Data Types and Formats

When it comes to capturing metadata about fields we understand that there are a lot of different ways to describe a field. We have boiled this down to three fields that will be rigid enough to allow us to execute data validation on your behalf but also flexible enough to allow you to be able to fully capture the specifics of your data store.

  1. Field type: This is primarily used internally within Tree Schema, there are only three valid values

  • Object: this is any form of embedded set of values, such as a nested JSON, a dictionary or a map

  • List (or array): this is any list of items, the items may be objects, other lists or scalars

  • Scalar: these are everything else such as strings, integers, floats, decimals, other numeric values, booleans, etc.

  1. Data Type: This field is a value that is compatible with JSON serialization standards, as defined in the JSON Schema Definiton.

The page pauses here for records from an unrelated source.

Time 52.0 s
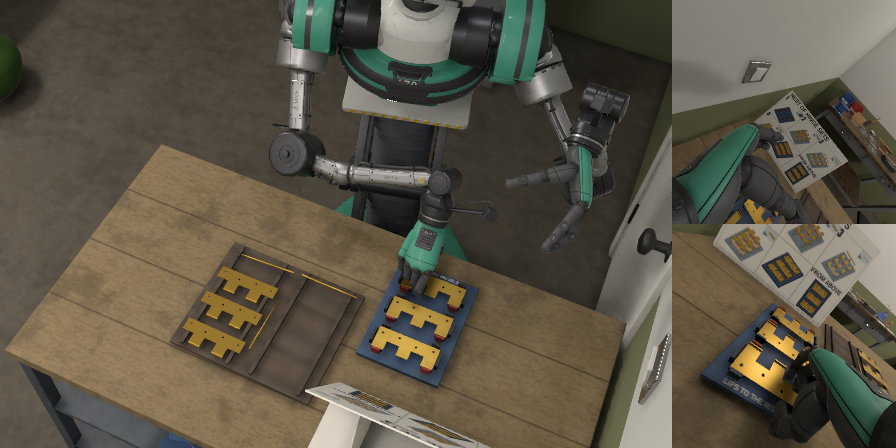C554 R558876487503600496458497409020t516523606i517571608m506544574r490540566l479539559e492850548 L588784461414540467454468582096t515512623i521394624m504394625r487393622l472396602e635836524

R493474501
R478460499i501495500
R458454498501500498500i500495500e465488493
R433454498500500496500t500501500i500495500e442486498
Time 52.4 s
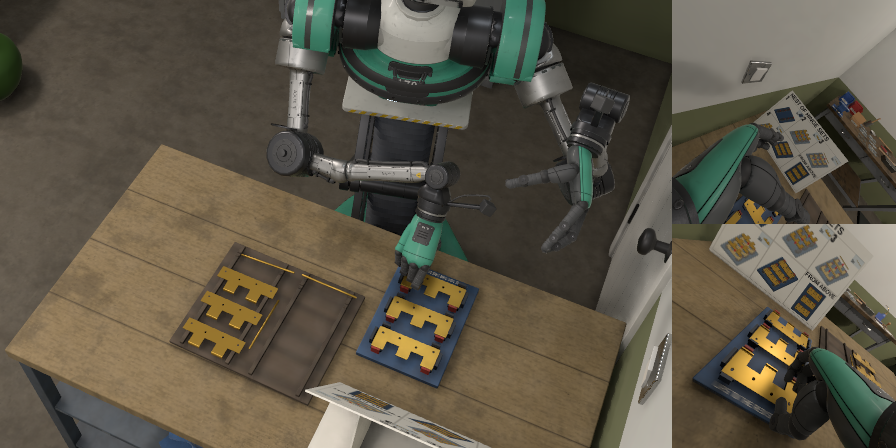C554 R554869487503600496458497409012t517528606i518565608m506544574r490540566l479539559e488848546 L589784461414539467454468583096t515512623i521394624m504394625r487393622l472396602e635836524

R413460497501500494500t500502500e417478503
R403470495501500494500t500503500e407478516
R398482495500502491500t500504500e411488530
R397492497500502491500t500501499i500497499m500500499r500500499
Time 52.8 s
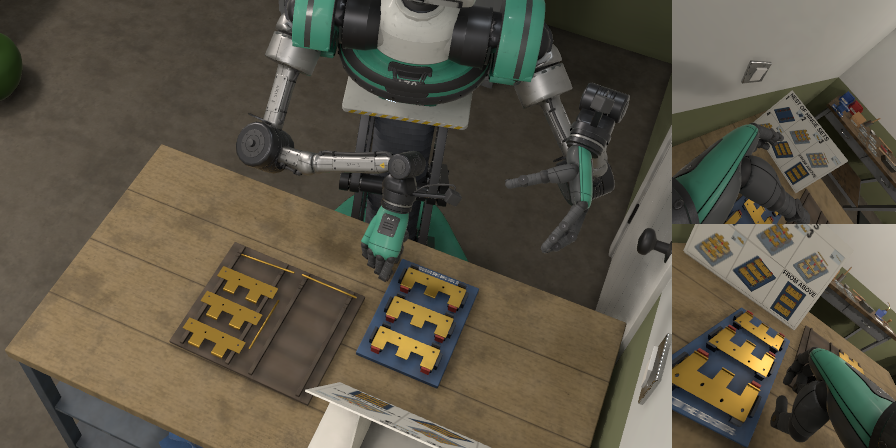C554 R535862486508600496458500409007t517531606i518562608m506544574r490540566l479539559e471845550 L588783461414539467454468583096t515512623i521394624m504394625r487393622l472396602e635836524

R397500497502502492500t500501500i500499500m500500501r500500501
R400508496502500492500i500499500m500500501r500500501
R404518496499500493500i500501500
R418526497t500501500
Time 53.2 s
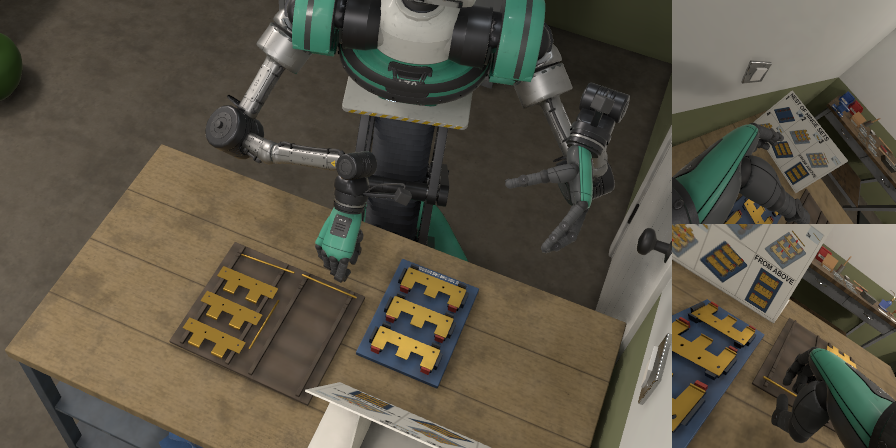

  • We have chosen to do this because a large part of the value that comes with a data catalog is understanding relationships between data and JSON is one of the most common, simplistic and interoperable ways to serialize data.

  • We map every possible value from each data store to one of these common data types and we require that a value be selected for this field on each schema you manually create.

  • This enables us to do data validation checks for you such as “did an integer field change to a boolean?” and to also track your data type movement across data stores to ensure they are valid.

  1. Data Format: This is a free-form field which should be used to give your users more context about the field.

  • When we automatically generate schemas on your behalf we fill in this value directly from the Data Store; for example a data type of string may have a data format of varchar(64).

  • This is also a good place to capture formatting for date / timestamp objects if needed.